CMDB: what does it really mean

"CMDB" means many things to many people. When the IT Skeptic debates against "CMDB" or "CMS" what I really mean is "that huge IT Monument to unnecessary technology which is known to the vendors and their sucker buyers as CMDB". Unfortunately the more precise label is a bit ponderous :) The term CMDB which was originally a label for a Generic Thing has become hijacked to be the label for a Great Big Technology.

I can handle vendors inflating and over-selling the CMDB concept - after all we expect that - but ITIL does it too. The implication of ITIL is that everyone needs a CMDB. And since ITIL fails to define CMDB technology, being anything from a piece of paper to a multi-million-dollar software package, everyone equates CMDB with the latter. (Actually I wouldn't be at all surprised if Ivor slipped some common sense into Service Transition somewhere about a spreadsheet being good enough for many situations, but - like many books that inspire a movement or religion - ITIL is more about what people THINK the books say than what they actually do.) And that's the concept I'm chucking rocks at - the "solution" at the big end of the technology spectrum.

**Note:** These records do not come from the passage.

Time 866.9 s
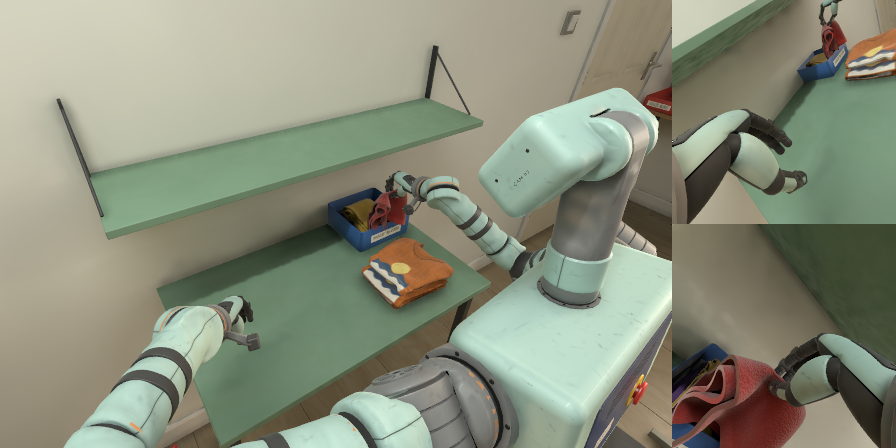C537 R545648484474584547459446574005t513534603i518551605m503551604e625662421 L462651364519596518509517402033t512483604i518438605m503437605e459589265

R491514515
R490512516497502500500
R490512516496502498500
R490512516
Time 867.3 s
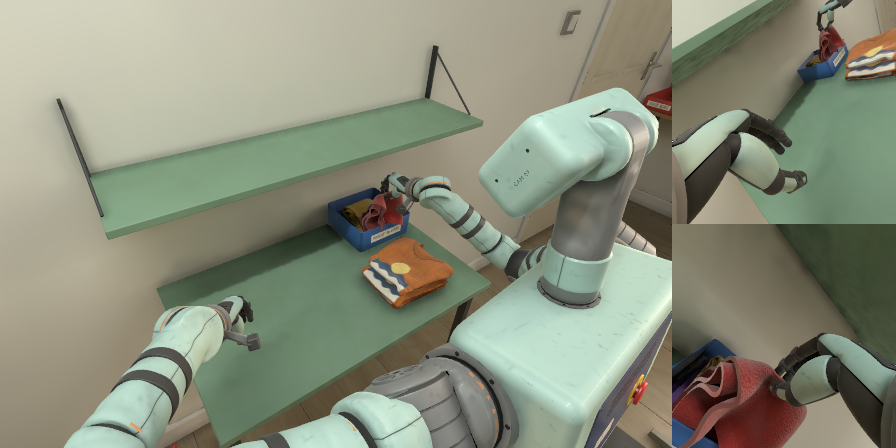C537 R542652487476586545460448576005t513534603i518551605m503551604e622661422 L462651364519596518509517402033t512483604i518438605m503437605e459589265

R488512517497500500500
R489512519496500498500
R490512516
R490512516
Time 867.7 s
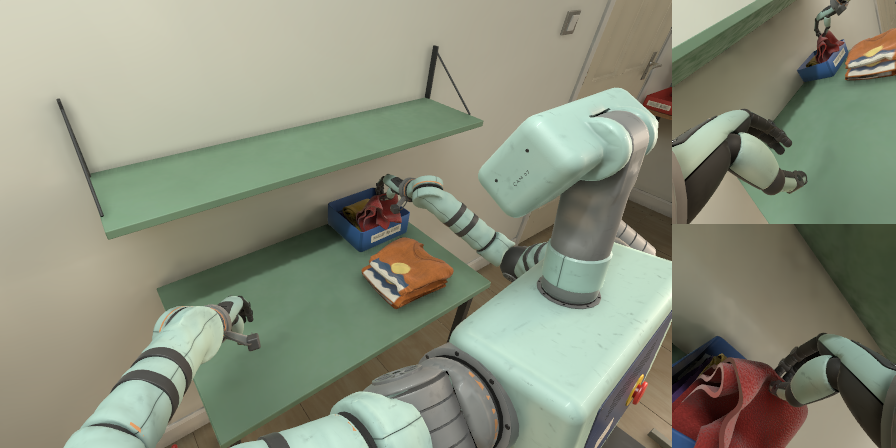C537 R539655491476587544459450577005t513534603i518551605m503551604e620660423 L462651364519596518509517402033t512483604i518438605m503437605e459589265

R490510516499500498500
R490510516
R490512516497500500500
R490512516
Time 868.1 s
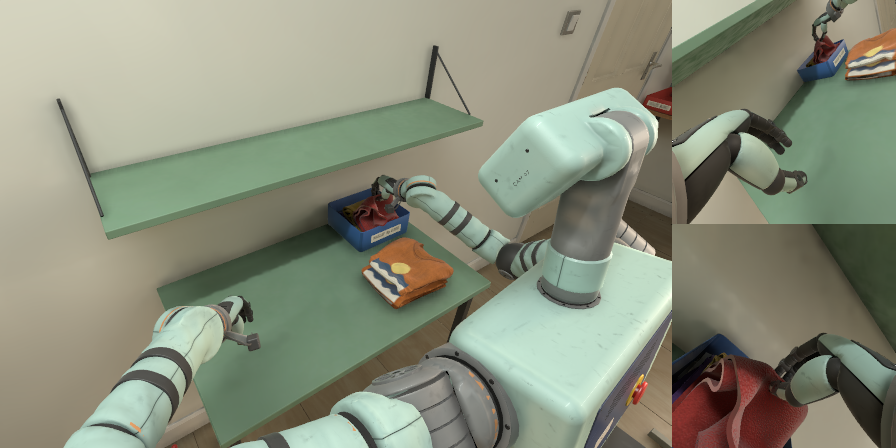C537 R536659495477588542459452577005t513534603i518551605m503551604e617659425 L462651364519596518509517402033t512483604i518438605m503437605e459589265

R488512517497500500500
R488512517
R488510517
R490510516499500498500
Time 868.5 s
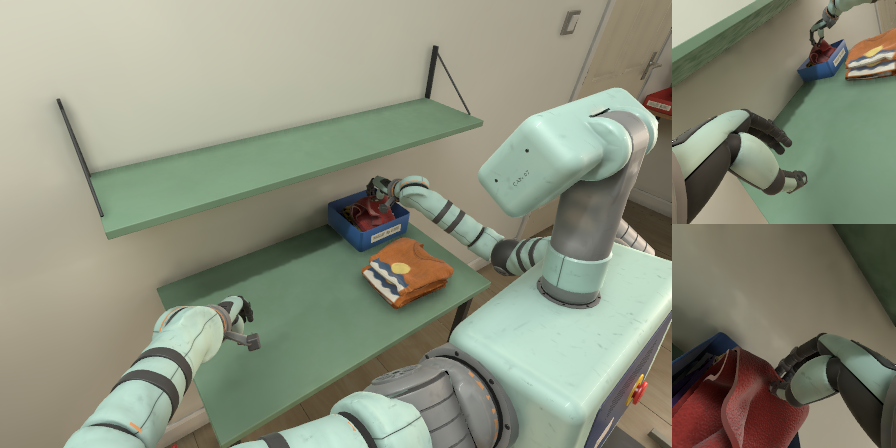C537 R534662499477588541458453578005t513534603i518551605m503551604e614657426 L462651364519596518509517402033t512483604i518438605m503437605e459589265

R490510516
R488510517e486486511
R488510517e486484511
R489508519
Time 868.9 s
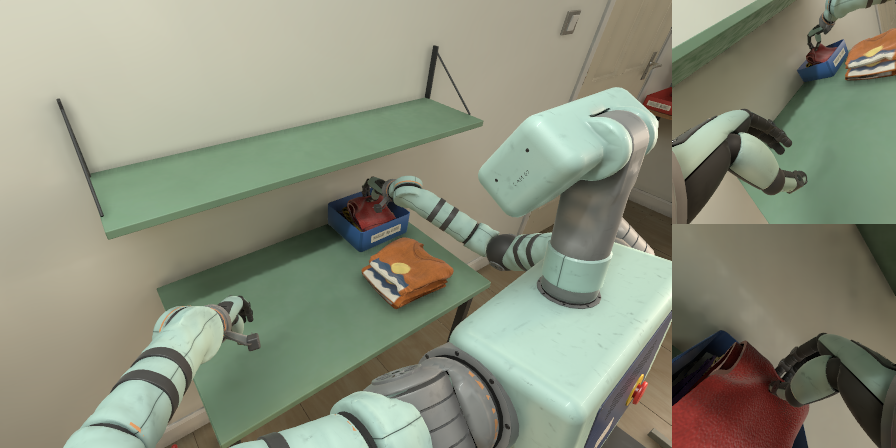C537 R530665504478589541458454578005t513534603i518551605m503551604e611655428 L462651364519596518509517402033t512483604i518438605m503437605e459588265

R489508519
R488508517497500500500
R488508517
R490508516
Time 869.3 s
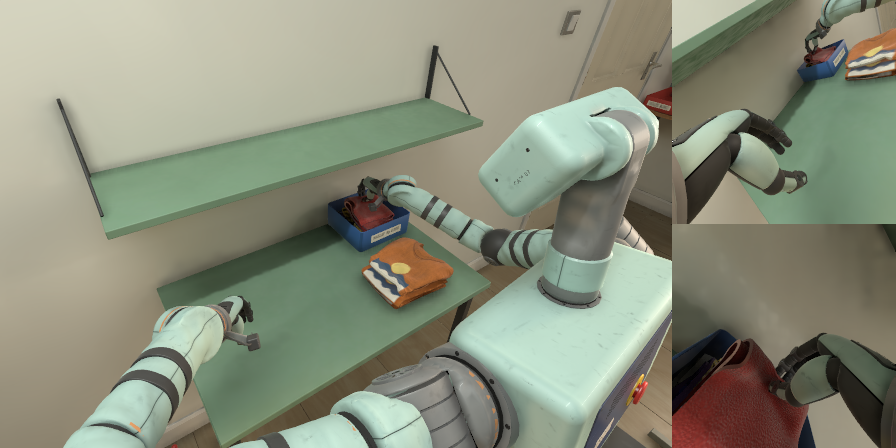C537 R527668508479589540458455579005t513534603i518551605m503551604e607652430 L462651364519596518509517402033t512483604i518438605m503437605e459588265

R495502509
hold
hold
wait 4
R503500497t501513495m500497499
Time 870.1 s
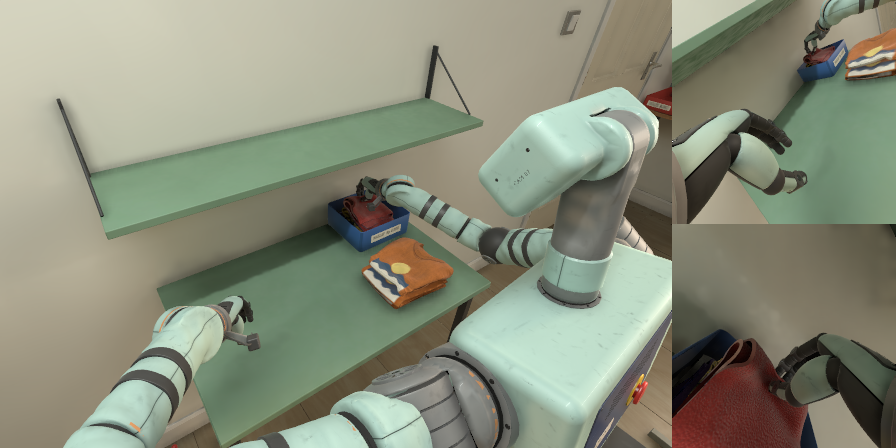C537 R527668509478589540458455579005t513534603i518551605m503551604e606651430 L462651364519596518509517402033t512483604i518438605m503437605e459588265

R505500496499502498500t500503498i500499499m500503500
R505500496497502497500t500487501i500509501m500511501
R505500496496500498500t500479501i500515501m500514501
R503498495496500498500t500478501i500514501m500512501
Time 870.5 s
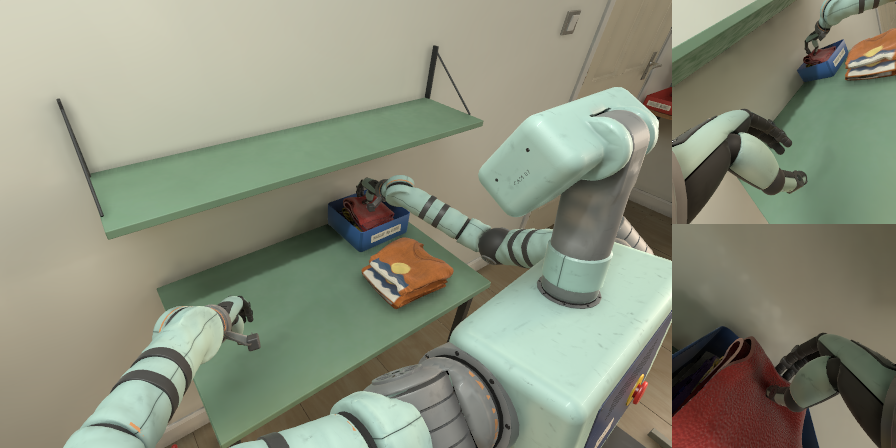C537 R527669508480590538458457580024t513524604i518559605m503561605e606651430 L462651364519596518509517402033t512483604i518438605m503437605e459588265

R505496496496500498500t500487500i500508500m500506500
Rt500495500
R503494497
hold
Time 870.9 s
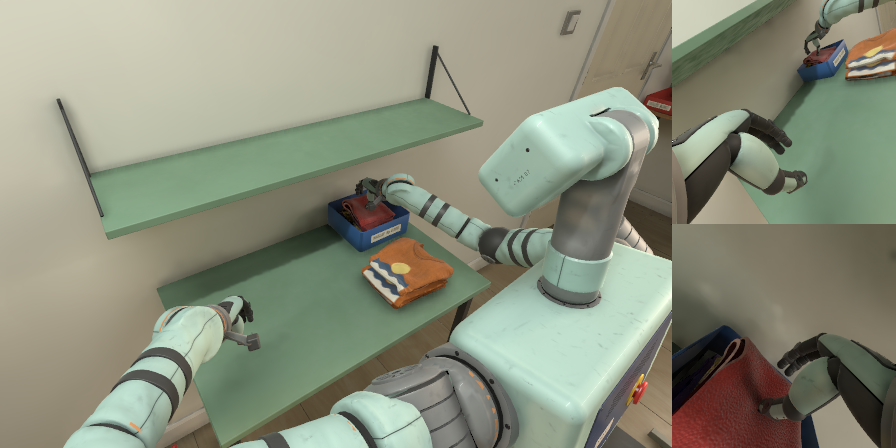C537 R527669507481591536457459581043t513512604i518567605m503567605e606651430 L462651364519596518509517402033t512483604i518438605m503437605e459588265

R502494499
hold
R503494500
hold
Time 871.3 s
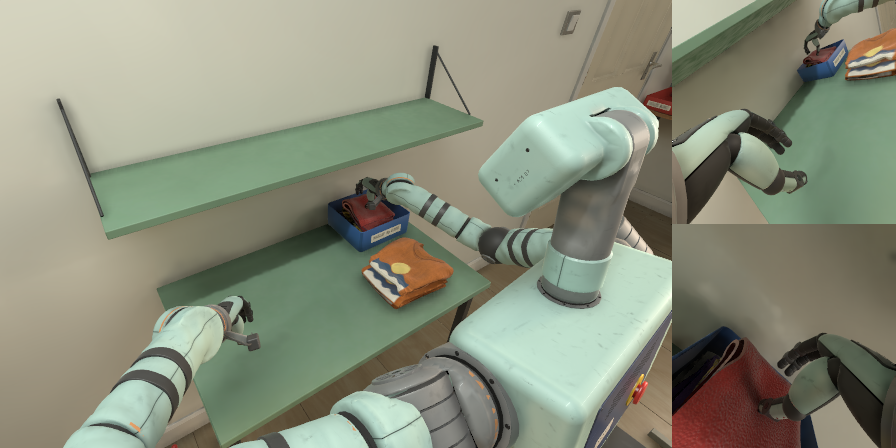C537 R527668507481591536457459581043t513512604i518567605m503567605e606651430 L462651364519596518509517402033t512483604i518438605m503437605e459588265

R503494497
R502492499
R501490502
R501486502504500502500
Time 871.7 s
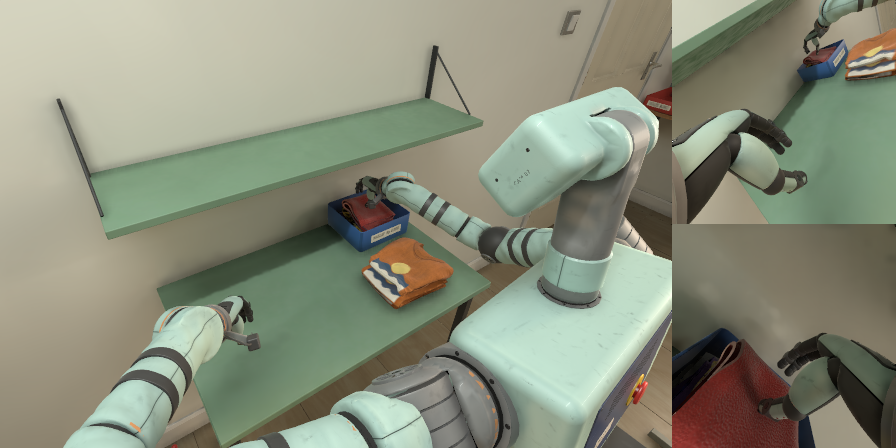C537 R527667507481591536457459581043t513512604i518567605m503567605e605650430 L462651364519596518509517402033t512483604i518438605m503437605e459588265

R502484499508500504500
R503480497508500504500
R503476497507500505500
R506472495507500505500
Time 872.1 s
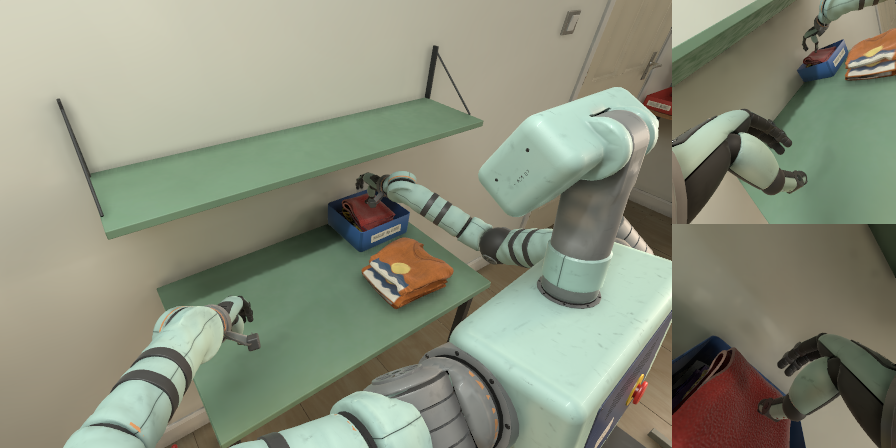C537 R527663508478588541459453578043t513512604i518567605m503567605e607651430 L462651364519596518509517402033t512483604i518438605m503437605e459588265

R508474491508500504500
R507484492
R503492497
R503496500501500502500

One of the very few companies in my country that just might have had a good business case for a software CMDB ended up spending millions on an over-analysed over-engineered stand-alone solution that delivered little and late. It was designed and built by multiple certified ITIL V2 Managers. If they had recalled a few simple concepts they might have been more successful:

  • Nothing can be perfect, least of all IT operational information
  • Better to have something simple working than something complex unfinished
  • Technology is not a solution to anything except inefficiency or ineffectiveness of process. If the behaviours are wrong or there is no process, there isn't a technology that is going to fix that.
  • A CMDB only offers any value as a service (in the programmatic sense not the ITSM sense) to other tools and a source of information (especially impact analysis) to humans. A stand-alone bucket of data is a sink of value not a source.
  • A simple asset database is not a CMDB. Asset information offers much return for much less investment than a CMDB does. Go for an asset database first.

We often need to track the relationships from services to their component CIs, in order to improve the efficiency and/or effectiveness of our processes. Once we understand the deficiency to be addressed, then we should select appropriate technology. Often the solution is a spreadsheet or a webpage or a capability to track the association within an existing tool. Is that a CMDB? Strictly, yes. Do I think that is a good idea? Yes. But if I say so, that doesn't mean that I approve of sinking six-to-eight-figure sums into implementing some monster technology to be a CMDB. These are different uses of the term "CMDB". Perhaps I can say that there are three uses of the term "CMDB":

  1. To refer to things that aren't a CMDB at all because they don't record the configuration of a service, they are an asset database.
  2. To refer to specialised technologies that are nothing but a CMDB
  3. To refer to a way to record the configuration of a service that doesn't need a specialised tool.

The last one is a much-overlooked option. Let's stop leaping straight to the over-engineered option 2. Don't start building a specialised CMDB just because you have determined a need, and most of all don't start building it before you even have a need.

Comments

CMDB/CMS is not an architecture

There are many kinds of systems marketed to improve IT management. Whether or not any given company needs them requires in depth business case analysis. And, for organizations of a certain size, an architecture for the IT capability itself is highly advisable. This architecture might cover any number of systems, e.g. project management, IT finance, help/service desk, incident management, change management, SDLC tooling, IT supply chain & asset management, availability, capacity, analytics, and a myriad of lower level element management systems (monitoring, provisioning, services like backup & scheduling, etc).

All of these systems share certain data entities and subjects. A CMDB can provide a useful master system of record for some of these entities and mitigate some "silo" tendencies compared to if these systems are implemented standalone. But the discussion should be framed as an overall architecture for the IT problem domain, and not prejudiced by prefixing the word "configuration" to it.